You have a tool that allows you to give something important to people every day, without diminishing yourself in the least. Many of us may have limited resources when it comes to income or even material goods, but all of us can use our words without fear of bankruptcy to encourage one another. I’m pretty sure we don’t’ use them as much as we should.
But if we did, we would all be different.
I remember hearing Tony Bennett being interviewed on the radio And he was being asked about his success and the longevity of his career, and he said, “When I was young, someone said to me, ‘ I love the way you sing.’ And that has motivated me to this day.”
I was driving to the church a month or so ago, and I was admittedly pretty down. I knew I was and I was trying to deal with it. Just like some of you do. And as I was driving I saw on the front lawn of a house some Halloween floats, I think it was a day or two after Halloween, and they were just a pile of plastic deflated on the grass….and I thought, wow that’s exactly how I feel! And like some of you I survived that episode of down.
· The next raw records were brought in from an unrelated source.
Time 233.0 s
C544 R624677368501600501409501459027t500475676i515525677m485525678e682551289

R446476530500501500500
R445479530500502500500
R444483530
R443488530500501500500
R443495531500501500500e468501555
But hear me believer, when you make it a point to speak encouragement to someone, God uses you to breathe air back into their souls! Sometimes you will, maybe without knowing it, lift them from a deep low and be a part of their strength to carry on , and sometimes without knowing it, your kind, encouraging, positive, words may stay with them for years, and be a part of the motivation and inspiration that helps them accomplish good things.
Some of us, maybe many of us struggle to speak positive/encouraging words into others because we don’t know how. It didn’t happen to us when it should have.
I think this deficit can have two effects on us
- It can make us have a very low self-esteem. The negative words (or lack of positive words) poured into us, stay with us and we are afraid to try because we don’t see our worth
- If we didn’t receive it or if what we received was bad, it can cause us to withhold from others, somehow believing we are preserving our own importance by not acknowledging the value, giftedness and good in someone else. We may think since no one seems to trust me or value who I am, why should I trust anyone else or believe in them? The result being a hard heart, a harshness of spirit or a inability to praise someone else.
Jesus came to crush these attitudes in our lives. He came to set us free by telling us that we are highly esteemed in the eyes of God. Listen to the choruses we sing, maybe to a fault they express this….”O how he loves”….”You dance over me”, I am a friend of God” for example.
But this understanding is meant to free our tongues so we can build up our brothers and sisters and all those we come in contact with!
Tell people you appreciate them.
Express your thankfulness for what they contribute to your life
Remind those who are hurting of how much they mean to you
When someone does something good, thank them.
When someone does something not good, remind them of who they are and the great potential they have in the Lord
Find ways, daily, weekly to give people a lift. Call them, write them, email them, Text them, visit them, greet them with words that encourage. When you’re with them, be aware of the good they do and acknowledge it with thanksgiving.
Everyone who is a part of this fellowship should feel encouraged/supported and challenged with love to grow deep in God. But hear me Christ-follower, your first priority must be to do these things for and to your brother and sister in Christ…be it for them! Your first aim can’t be to have everyone else be it for you! That’s not how it works in the kingdom of God, faith in God understands the truth of “It is more blessed to give than to receive.” When that is our attitude, all, that is, more and more of us will look at our lives and each other and say,
“I can’t imagine my life without you!”